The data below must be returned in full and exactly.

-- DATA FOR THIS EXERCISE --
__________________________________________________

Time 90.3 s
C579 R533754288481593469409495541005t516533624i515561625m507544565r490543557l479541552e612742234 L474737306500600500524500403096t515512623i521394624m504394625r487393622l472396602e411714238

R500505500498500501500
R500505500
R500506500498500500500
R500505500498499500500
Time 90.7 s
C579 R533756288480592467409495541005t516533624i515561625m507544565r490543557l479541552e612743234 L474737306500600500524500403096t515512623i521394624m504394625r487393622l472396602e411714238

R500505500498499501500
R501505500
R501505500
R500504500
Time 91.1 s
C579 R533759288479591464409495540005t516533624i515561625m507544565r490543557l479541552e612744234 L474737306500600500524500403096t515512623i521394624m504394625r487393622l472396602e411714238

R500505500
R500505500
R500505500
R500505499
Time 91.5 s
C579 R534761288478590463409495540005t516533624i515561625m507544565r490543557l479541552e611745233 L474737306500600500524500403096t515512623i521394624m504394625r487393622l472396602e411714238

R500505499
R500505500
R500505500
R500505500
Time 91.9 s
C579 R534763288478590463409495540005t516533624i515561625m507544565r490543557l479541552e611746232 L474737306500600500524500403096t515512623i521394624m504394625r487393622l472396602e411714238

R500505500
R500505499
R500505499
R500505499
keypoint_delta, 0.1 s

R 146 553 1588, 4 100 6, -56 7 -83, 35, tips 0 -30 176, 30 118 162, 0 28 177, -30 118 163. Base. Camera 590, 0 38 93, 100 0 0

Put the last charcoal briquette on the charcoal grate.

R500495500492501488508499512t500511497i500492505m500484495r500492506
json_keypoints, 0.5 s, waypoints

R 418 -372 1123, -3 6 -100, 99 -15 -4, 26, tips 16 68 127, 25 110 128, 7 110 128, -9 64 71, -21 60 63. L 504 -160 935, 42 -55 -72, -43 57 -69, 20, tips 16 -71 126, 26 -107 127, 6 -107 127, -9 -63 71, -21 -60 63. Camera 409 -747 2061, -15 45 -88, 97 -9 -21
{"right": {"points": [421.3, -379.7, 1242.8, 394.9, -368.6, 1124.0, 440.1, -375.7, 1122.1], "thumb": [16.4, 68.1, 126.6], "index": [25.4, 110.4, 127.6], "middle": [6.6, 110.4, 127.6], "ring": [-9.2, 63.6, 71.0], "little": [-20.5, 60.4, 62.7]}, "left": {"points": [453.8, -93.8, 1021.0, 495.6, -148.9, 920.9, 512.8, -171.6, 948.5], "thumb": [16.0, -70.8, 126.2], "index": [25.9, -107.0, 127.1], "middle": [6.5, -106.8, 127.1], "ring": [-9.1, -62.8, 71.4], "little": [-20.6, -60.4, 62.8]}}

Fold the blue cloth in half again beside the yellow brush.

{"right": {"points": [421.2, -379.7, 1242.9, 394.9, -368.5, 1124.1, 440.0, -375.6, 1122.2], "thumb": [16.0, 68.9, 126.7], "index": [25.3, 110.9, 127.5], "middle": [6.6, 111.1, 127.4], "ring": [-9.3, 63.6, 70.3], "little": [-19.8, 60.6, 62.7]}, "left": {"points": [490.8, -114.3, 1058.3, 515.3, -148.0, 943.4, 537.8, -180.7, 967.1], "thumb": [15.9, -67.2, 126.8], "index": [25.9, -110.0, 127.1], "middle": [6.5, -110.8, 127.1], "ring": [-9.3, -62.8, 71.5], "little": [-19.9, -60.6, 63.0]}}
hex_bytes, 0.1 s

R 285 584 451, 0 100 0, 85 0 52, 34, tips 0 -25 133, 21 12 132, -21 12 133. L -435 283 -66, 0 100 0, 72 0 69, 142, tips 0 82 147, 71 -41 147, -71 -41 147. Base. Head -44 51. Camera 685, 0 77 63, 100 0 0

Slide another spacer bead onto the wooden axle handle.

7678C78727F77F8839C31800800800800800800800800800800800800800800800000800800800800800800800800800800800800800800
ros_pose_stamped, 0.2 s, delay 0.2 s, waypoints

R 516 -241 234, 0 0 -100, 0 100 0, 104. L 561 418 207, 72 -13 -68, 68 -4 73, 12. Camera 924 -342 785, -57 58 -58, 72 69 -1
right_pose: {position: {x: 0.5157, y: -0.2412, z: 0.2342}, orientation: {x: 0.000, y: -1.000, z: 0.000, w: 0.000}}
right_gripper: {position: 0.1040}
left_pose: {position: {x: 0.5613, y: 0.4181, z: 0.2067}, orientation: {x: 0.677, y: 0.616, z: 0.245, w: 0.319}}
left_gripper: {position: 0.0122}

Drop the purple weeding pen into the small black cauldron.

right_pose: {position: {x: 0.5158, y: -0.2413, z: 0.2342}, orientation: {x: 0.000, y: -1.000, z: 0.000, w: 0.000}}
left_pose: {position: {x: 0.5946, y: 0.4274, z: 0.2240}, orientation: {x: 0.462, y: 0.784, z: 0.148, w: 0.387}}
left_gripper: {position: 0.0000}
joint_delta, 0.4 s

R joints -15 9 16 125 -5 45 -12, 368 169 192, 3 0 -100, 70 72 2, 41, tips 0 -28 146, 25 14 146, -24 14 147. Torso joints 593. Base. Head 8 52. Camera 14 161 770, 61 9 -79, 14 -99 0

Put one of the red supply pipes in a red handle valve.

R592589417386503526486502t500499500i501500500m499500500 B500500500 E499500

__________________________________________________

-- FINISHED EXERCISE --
Time 90.3 s
C579 R533754288481593469409495541005t516533624i515561625m507544565r490543557l479541552e612742234 L474737306500600500524500403096t515512623i521394624m504394625r487393622l472396602e411714238

R500505500498500501500
R500505500
R500506500498500500500
R500505500498499500500
Time 90.7 s
C579 R533756288480592467409495541005t516533624i515561625m507544565r490543557l479541552e612743234 L474737306500600500524500403096t515512623i521394624m504394625r487393622l472396602e411714238

R500505500498499501500
R501505500
R501505500
R500504500
Time 91.1 s
C579 R533759288479591464409495540005t516533624i515561625m507544565r490543557l479541552e612744234 L474737306500600500524500403096t515512623i521394624m504394625r487393622l472396602e411714238

R500505500
R500505500
R500505500
R500505499
Time 91.5 s
C579 R534761288478590463409495540005t516533624i515561625m507544565r490543557l479541552e611745233 L474737306500600500524500403096t515512623i521394624m504394625r487393622l472396602e411714238

R500505499
R500505500
R500505500
R500505500
Time 91.9 s
C579 R534763288478590463409495540005t516533624i515561625m507544565r490543557l479541552e611746232 L474737306500600500524500403096t515512623i521394624m504394625r487393622l472396602e411714238

R500505500
R500505499
R500505499
R500505499
keypoint_delta, 0.1 s

R 146 553 1588, 4 100 6, -56 7 -83, 35, tips 0 -30 176, 30 118 162, 0 28 177, -30 118 163. Base. Camera 590, 0 38 93, 100 0 0

Put the last charcoal briquette on the charcoal grate.

R500495500492501488508499512t500511497i500492505m500484495r500492506
json_keypoints, 0.5 s, waypoints

R 418 -372 1123, -3 6 -100, 99 -15 -4, 26, tips 16 68 127, 25 110 128, 7 110 128, -9 64 71, -21 60 63. L 504 -160 935, 42 -55 -72, -43 57 -69, 20, tips 16 -71 126, 26 -107 127, 6 -107 127, -9 -63 71, -21 -60 63. Camera 409 -747 2061, -15 45 -88, 97 -9 -21
{"right": {"points": [421.3, -379.7, 1242.8, 394.9, -368.6, 1124.0, 440.1, -375.7, 1122.1], "thumb": [16.4, 68.1, 126.6], "index": [25.4, 110.4, 127.6], "middle": [6.6, 110.4, 127.6], "ring": [-9.2, 63.6, 71.0], "little": [-20.5, 60.4, 62.7]}, "left": {"points": [453.8, -93.8, 1021.0, 495.6, -148.9, 920.9, 512.8, -171.6, 948.5], "thumb": [16.0, -70.8, 126.2], "index": [25.9, -107.0, 127.1], "middle": [6.5, -106.8, 127.1], "ring": [-9.1, -62.8, 71.4], "little": [-20.6, -60.4, 62.8]}}

Fold the blue cloth in half again beside the yellow brush.

{"right": {"points": [421.2, -379.7, 1242.9, 394.9, -368.5, 1124.1, 440.0, -375.6, 1122.2], "thumb": [16.0, 68.9, 126.7], "index": [25.3, 110.9, 127.5], "middle": [6.6, 111.1, 127.4], "ring": [-9.3, 63.6, 70.3], "little": [-19.8, 60.6, 62.7]}, "left": {"points": [490.8, -114.3, 1058.3, 515.3, -148.0, 943.4, 537.8, -180.7, 967.1], "thumb": [15.9, -67.2, 126.8], "index": [25.9, -110.0, 127.1], "middle": [6.5, -110.8, 127.1], "ring": [-9.3, -62.8, 71.5], "little": [-19.9, -60.6, 63.0]}}
hex_bytes, 0.1 s

R 285 584 451, 0 100 0, 85 0 52, 34, tips 0 -25 133, 21 12 132, -21 12 133. L -435 283 -66, 0 100 0, 72 0 69, 142, tips 0 82 147, 71 -41 147, -71 -41 147. Base. Head -44 51. Camera 685, 0 77 63, 100 0 0

Slide another spacer bead onto the wooden axle handle.

7678C78727F77F8839C31800800800800800800800800800800800800800800800000800800800800800800800800800800800800800800
ros_pose_stamped, 0.2 s, delay 0.2 s, waypoints

R 516 -241 234, 0 0 -100, 0 100 0, 104. L 561 418 207, 72 -13 -68, 68 -4 73, 12. Camera 924 -342 785, -57 58 -58, 72 69 -1
right_pose: {position: {x: 0.5157, y: -0.2412, z: 0.2342}, orientation: {x: 0.000, y: -1.000, z: 0.000, w: 0.000}}
right_gripper: {position: 0.1040}
left_pose: {position: {x: 0.5613, y: 0.4181, z: 0.2067}, orientation: {x: 0.677, y: 0.616, z: 0.245, w: 0.319}}
left_gripper: {position: 0.0122}

Drop the purple weeding pen into the small black cauldron.

right_pose: {position: {x: 0.5158, y: -0.2413, z: 0.2342}, orientation: {x: 0.000, y: -1.000, z: 0.000, w: 0.000}}
left_pose: {position: {x: 0.5946, y: 0.4274, z: 0.2240}, orientation: {x: 0.462, y: 0.784, z: 0.148, w: 0.387}}
left_gripper: {position: 0.0000}
joint_delta, 0.4 s

R joints -15 9 16 125 -5 45 -12, 368 169 192, 3 0 -100, 70 72 2, 41, tips 0 -28 146, 25 14 146, -24 14 147. Torso joints 593. Base. Head 8 52. Camera 14 161 770, 61 9 -79, 14 -99 0

Put one of the red supply pipes in a red handle valve.

R592589417386503526486502t500499500i501500500m499500500 B500500500 E499500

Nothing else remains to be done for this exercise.